JAKARTA – Tes DNA adalah suatu pengujian forensik yang melibatkan teknik biologi molekuler untuk mendapatkan profil DNA sejumlah materi uji yang merupakan bahan biologis. Kasus yang paling umum memperoleh keuntungan dari pengujian DNA adalah penentuan orang tua atau penyelidikan pemerkosaan/pembunuhan.

Teknik ini dikomersialkan pada tahun 1987 ketika perusahaan teknik kimia ICI membuka pusat pengujian DNA di Inggris. Metode ini sekarang menjadi prosedur forensik rutin di banyak negara.

Salah satunya yang berhasil mendapatkan informasi tentang ibunya setelah berpisah puluhan tahun adalah Margaret. Margaret diadopsi oleh seorang wanita berkebangsaan Inggris saat Ia berumur 6 bulan.
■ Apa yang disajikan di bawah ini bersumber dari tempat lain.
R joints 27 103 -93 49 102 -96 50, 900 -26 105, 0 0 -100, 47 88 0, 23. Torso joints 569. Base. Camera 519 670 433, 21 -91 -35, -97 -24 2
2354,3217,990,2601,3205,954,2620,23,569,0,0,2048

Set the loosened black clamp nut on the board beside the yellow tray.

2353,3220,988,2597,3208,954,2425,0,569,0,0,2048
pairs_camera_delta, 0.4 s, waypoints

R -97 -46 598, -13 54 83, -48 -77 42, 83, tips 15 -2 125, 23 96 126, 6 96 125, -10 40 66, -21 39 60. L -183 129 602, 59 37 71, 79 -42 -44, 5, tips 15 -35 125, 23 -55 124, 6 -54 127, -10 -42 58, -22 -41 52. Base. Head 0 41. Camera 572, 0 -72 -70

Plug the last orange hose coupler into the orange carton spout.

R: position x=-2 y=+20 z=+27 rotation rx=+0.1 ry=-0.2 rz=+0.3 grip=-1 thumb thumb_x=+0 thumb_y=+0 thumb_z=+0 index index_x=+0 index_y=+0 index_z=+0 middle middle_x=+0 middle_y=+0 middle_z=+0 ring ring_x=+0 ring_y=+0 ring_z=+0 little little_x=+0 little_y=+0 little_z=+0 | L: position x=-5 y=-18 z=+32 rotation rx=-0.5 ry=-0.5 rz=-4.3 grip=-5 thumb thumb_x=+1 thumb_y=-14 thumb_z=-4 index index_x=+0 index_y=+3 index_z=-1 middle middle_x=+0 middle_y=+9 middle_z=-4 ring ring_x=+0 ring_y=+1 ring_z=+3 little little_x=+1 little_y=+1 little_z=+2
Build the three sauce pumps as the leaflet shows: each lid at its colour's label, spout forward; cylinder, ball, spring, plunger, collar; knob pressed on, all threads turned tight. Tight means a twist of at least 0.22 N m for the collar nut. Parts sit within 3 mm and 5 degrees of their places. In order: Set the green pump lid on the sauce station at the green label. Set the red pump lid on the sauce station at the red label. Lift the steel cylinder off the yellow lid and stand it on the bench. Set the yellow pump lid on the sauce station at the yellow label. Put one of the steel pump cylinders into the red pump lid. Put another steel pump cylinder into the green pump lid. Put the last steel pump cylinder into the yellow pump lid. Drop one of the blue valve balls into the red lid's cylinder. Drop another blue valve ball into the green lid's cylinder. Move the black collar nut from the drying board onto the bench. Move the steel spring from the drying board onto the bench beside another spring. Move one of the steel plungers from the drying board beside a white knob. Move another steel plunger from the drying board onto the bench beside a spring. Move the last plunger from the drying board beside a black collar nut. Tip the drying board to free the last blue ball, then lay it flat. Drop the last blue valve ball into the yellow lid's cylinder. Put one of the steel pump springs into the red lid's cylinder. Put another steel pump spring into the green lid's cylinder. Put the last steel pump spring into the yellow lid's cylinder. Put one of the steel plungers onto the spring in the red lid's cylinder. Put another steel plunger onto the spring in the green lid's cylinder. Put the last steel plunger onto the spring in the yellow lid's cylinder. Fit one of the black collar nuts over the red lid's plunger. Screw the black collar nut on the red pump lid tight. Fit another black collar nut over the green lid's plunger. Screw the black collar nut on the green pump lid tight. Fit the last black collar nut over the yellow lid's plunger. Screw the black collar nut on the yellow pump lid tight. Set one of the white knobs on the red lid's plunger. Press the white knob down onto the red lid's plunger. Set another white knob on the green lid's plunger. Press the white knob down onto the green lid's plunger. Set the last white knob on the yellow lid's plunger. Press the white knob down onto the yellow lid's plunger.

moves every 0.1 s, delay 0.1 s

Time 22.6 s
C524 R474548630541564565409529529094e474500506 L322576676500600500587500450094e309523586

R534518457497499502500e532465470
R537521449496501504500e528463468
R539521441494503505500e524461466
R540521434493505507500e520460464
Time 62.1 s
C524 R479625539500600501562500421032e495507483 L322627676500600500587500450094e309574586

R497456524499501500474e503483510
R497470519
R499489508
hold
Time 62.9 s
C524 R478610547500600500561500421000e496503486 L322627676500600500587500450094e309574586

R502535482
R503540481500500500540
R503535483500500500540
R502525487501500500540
Margaret selama ini hanya tahu bila Ibu kandungnya sudah meninggal. Namun, tim profiler DNA dari Universitas Leicester berhasil menemukan Ibu kandungnya yang saat ini tinggal di Irlandia. Sebagaimana dipublikasi oleh BBC dalam program Rahasia DNA, Margaret mengaku sangat bahagia dan ingin segera berkunjung ke Irlandia menemui Ibunya yang diketahui tengah berada di panti jompo.
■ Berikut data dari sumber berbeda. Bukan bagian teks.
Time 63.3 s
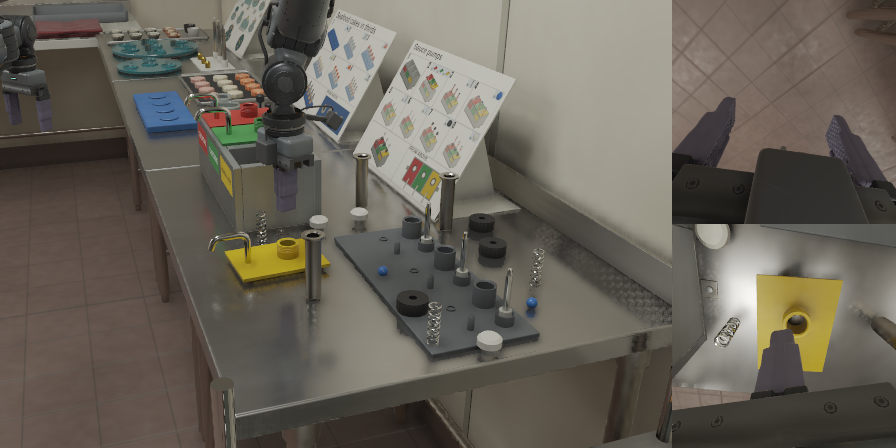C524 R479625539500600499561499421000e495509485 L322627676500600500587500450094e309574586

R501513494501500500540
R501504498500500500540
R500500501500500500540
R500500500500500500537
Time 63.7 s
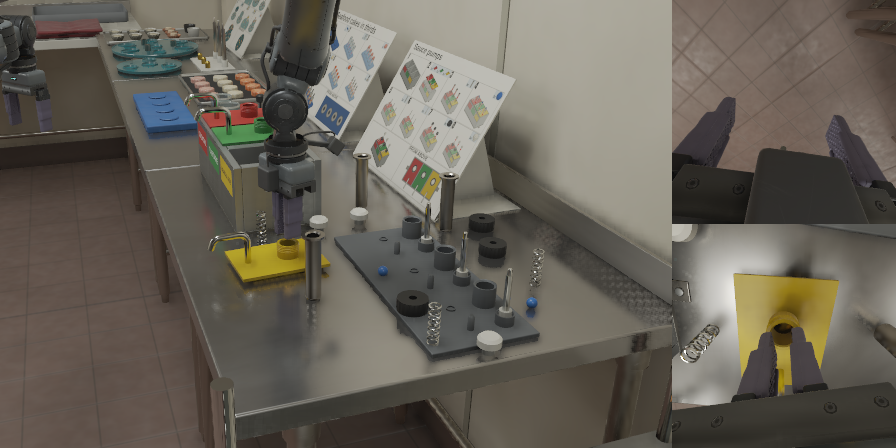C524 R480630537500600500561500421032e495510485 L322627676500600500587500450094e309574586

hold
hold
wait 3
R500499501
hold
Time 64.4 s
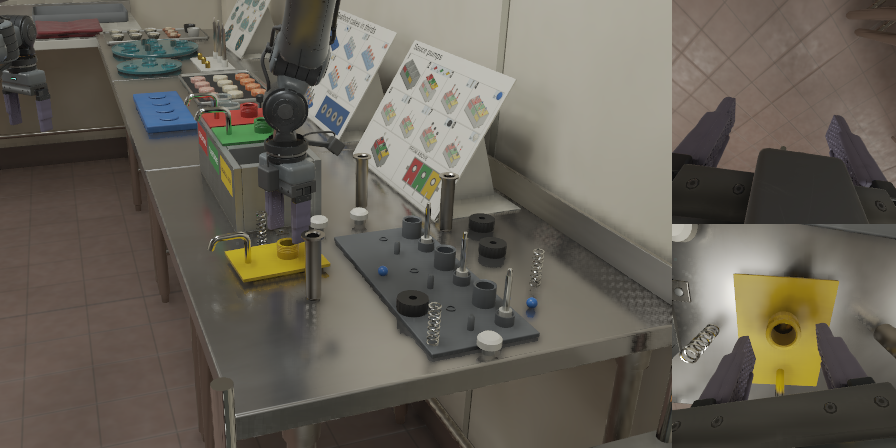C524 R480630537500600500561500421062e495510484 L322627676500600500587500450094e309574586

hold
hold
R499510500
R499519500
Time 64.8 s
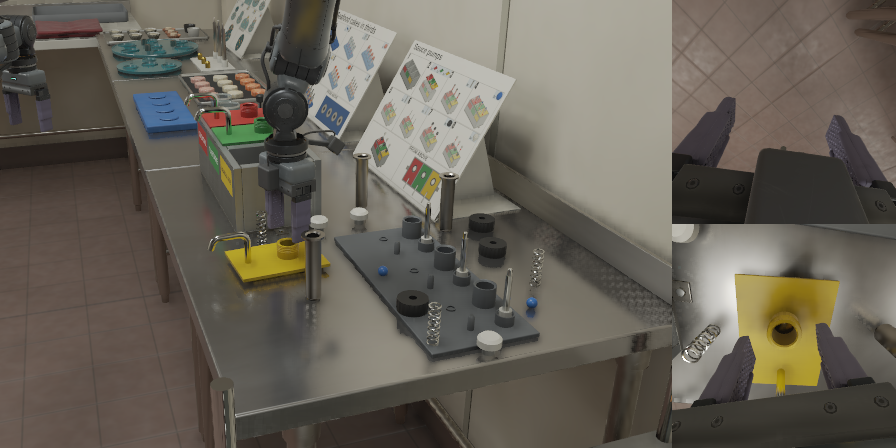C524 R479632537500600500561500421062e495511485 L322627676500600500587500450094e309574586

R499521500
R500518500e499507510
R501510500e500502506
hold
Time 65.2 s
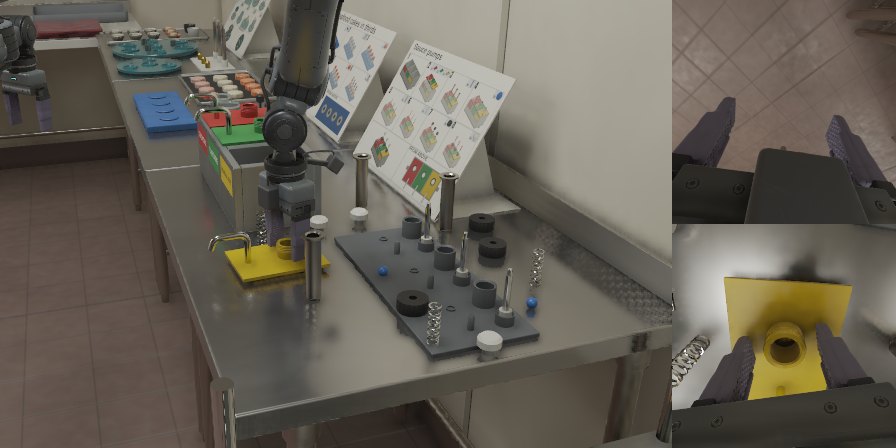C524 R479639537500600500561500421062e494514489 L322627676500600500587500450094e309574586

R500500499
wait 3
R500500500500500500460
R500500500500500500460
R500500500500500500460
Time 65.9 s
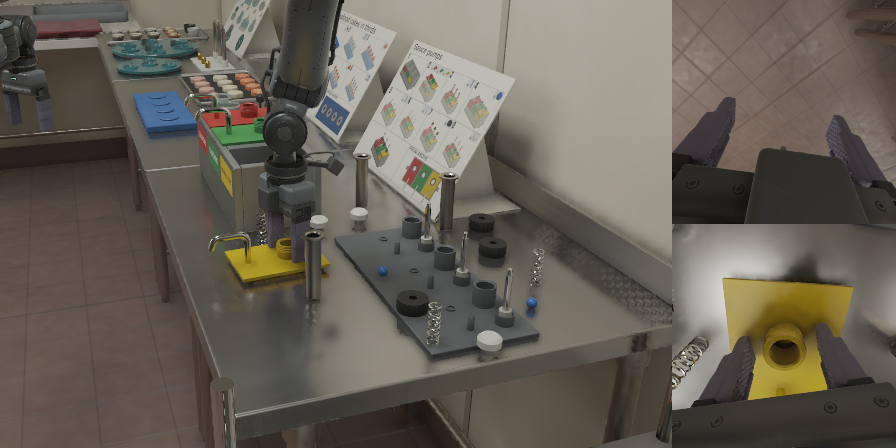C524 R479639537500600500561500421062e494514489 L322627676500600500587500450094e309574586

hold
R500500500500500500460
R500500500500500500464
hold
“Apakah Dia hidup bahagia selama hidupnya?” tanya Margaret kepada petugas forensik yang membantunya mencari Ibunya.

“Ya, Dia sangat bahagia,” jawabnya.

Mendengar jawaban tersebut Margaret sangat lega dalam tangis. Margaret juga sangat kaget saat diberitahu bila Ia juga memiliki adik. Usai diberi tahu oleh petugas forensik, Ia langsung menghubungi adiknya yang juga tinggal di Irlandia bersama ibunya.
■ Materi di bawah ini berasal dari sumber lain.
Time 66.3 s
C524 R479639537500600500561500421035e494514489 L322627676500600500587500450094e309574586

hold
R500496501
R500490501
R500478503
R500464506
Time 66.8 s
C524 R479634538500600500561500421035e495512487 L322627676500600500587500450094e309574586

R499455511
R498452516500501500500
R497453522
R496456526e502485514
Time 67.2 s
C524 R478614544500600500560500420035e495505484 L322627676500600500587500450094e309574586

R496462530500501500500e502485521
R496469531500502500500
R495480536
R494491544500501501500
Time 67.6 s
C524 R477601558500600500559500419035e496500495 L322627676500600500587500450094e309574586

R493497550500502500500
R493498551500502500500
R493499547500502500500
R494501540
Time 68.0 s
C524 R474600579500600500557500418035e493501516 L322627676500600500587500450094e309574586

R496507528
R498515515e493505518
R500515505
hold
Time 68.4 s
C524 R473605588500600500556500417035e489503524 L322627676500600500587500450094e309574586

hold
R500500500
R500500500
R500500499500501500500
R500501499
“Saya menghubunginya dan bicara di telepon selama 1 jam untuk pertama kalinya. Ternyata kami berdua selama ini sellau berharap memiliki saudara perempuan,” ungkapnya.

Sementara itu, di Indonesia, penggunaan tes DNA serupa seperti di Inggris masih jarang dan bahkan belum ada. Padahal tes DNA seperti ini sangat penting diberikan kepada keluarga-keluarga yang di era perang Jepang dan Belanda dipisahkan satu sama lain.

Untuk menonton video tayangan tersebut silahkan klik di MARGARET MENANGIS BAHAGIA SAAT TEMUKAN IBU KANDUNGNYA

Leave a Reply

  • (not be published)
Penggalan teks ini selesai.